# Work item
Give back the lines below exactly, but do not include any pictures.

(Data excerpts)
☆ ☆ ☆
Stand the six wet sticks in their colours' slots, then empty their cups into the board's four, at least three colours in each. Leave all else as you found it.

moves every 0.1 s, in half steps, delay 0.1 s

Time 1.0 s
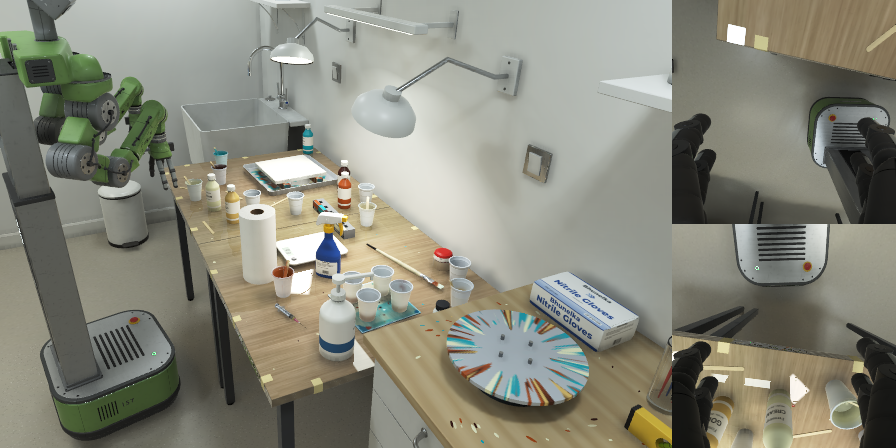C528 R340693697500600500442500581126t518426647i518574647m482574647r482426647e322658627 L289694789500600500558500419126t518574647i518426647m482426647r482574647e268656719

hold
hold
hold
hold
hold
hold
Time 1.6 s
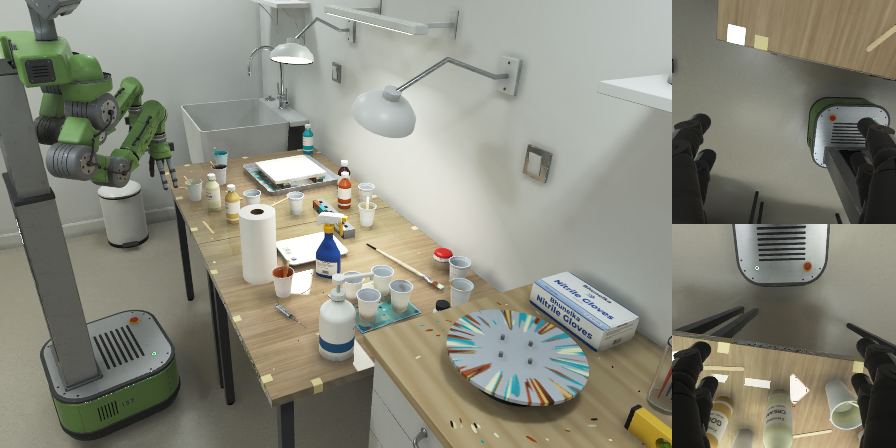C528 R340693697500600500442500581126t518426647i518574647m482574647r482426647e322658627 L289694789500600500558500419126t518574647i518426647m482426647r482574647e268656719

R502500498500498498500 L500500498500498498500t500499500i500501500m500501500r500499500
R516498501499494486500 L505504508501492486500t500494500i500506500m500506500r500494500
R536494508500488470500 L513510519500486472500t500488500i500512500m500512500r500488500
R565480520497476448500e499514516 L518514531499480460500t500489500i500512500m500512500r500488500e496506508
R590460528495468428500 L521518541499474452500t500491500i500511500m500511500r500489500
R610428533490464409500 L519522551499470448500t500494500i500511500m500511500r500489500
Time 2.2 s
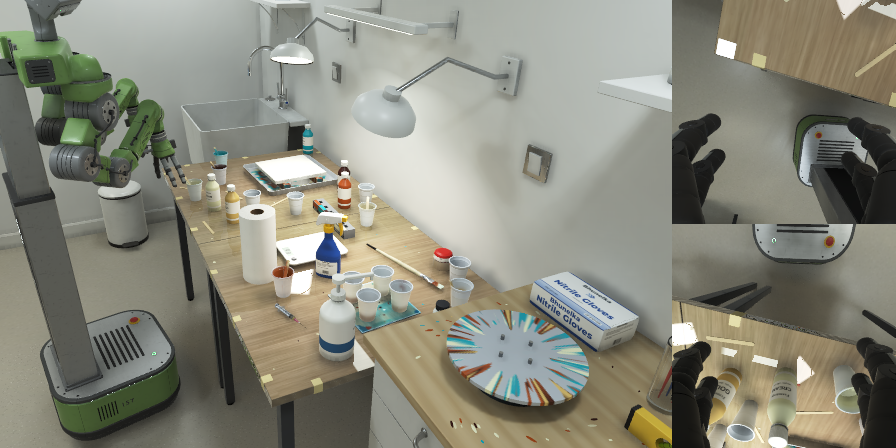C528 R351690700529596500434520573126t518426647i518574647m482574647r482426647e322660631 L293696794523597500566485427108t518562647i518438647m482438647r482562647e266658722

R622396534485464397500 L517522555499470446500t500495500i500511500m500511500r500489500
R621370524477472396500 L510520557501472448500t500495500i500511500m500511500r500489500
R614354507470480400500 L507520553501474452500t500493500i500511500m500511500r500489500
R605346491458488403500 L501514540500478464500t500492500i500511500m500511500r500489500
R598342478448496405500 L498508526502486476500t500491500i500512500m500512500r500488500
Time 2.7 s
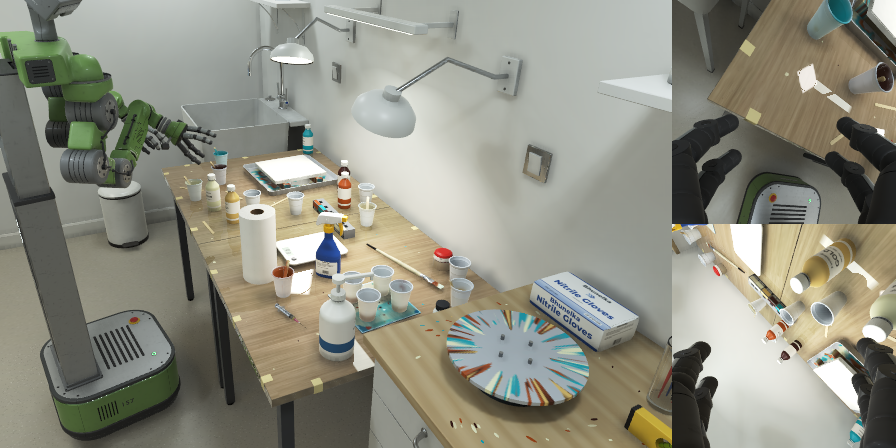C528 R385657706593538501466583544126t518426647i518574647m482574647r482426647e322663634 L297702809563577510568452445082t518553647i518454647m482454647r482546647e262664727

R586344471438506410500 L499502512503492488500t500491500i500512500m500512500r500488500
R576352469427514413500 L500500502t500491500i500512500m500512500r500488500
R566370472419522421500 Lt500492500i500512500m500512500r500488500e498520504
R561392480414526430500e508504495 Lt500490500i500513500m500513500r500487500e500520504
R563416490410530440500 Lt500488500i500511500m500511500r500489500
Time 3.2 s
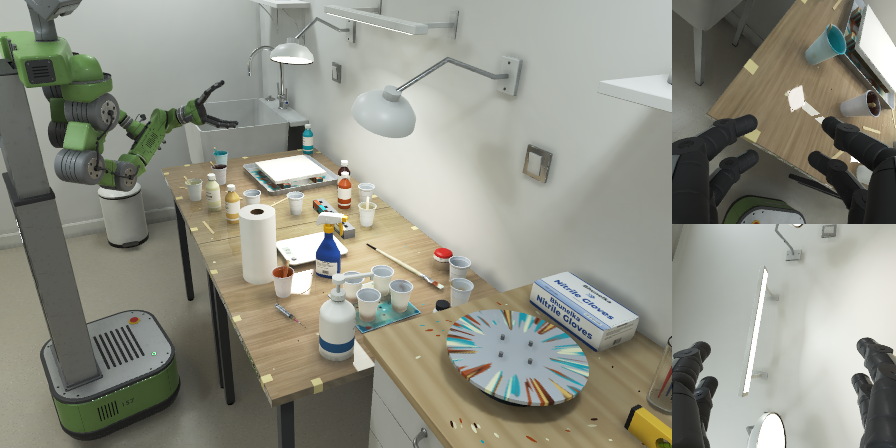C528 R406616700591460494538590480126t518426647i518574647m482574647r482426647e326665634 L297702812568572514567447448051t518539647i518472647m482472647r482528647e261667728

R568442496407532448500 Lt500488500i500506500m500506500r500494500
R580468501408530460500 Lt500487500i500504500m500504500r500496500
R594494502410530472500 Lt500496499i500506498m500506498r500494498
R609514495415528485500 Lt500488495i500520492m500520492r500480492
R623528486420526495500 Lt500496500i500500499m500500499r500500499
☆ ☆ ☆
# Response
Stand the six wet sticks in their colours' slots, then empty their cups into the board's four, at least three colours in each. Leave all else as you found it.

moves every 0.1 s, in half steps, delay 0.1 s

Time 1.0 s
C528 R340693697500600500442500581126t518426647i518574647m482574647r482426647e322658627 L289694789500600500558500419126t518574647i518426647m482426647r482574647e268656719

hold
hold
hold
hold
hold
hold
Time 1.6 s
C528 R340693697500600500442500581126t518426647i518574647m482574647r482426647e322658627 L289694789500600500558500419126t518574647i518426647m482426647r482574647e268656719

R502500498500498498500 L500500498500498498500t500499500i500501500m500501500r500499500
R516498501499494486500 L505504508501492486500t500494500i500506500m500506500r500494500
R536494508500488470500 L513510519500486472500t500488500i500512500m500512500r500488500
R565480520497476448500e499514516 L518514531499480460500t500489500i500512500m500512500r500488500e496506508
R590460528495468428500 L521518541499474452500t500491500i500511500m500511500r500489500
R610428533490464409500 L519522551499470448500t500494500i500511500m500511500r500489500
Time 2.2 s
C528 R351690700529596500434520573126t518426647i518574647m482574647r482426647e322660631 L293696794523597500566485427108t518562647i518438647m482438647r482562647e266658722

R622396534485464397500 L517522555499470446500t500495500i500511500m500511500r500489500
R621370524477472396500 L510520557501472448500t500495500i500511500m500511500r500489500
R614354507470480400500 L507520553501474452500t500493500i500511500m500511500r500489500
R605346491458488403500 L501514540500478464500t500492500i500511500m500511500r500489500
R598342478448496405500 L498508526502486476500t500491500i500512500m500512500r500488500
Time 2.7 s
C528 R385657706593538501466583544126t518426647i518574647m482574647r482426647e322663634 L297702809563577510568452445082t518553647i518454647m482454647r482546647e262664727

R586344471438506410500 L499502512503492488500t500491500i500512500m500512500r500488500
R576352469427514413500 L500500502t500491500i500512500m500512500r500488500
R566370472419522421500 Lt500492500i500512500m500512500r500488500e498520504
R561392480414526430500e508504495 Lt500490500i500513500m500513500r500487500e500520504
R563416490410530440500 Lt500488500i500511500m500511500r500489500
Time 3.2 s
C528 R406616700591460494538590480126t518426647i518574647m482574647r482426647e326665634 L297702812568572514567447448051t518539647i518472647m482472647r482528647e261667728

R568442496407532448500 Lt500488500i500506500m500506500r500494500
R580468501408530460500 Lt500487500i500504500m500504500r500496500
R594494502410530472500 Lt500496499i500506498m500506498r500494498
R609514495415528485500 Lt500488495i500520492m500520492r500480492
R623528486420526495500 Lt500496500i500500499m500500499r500500499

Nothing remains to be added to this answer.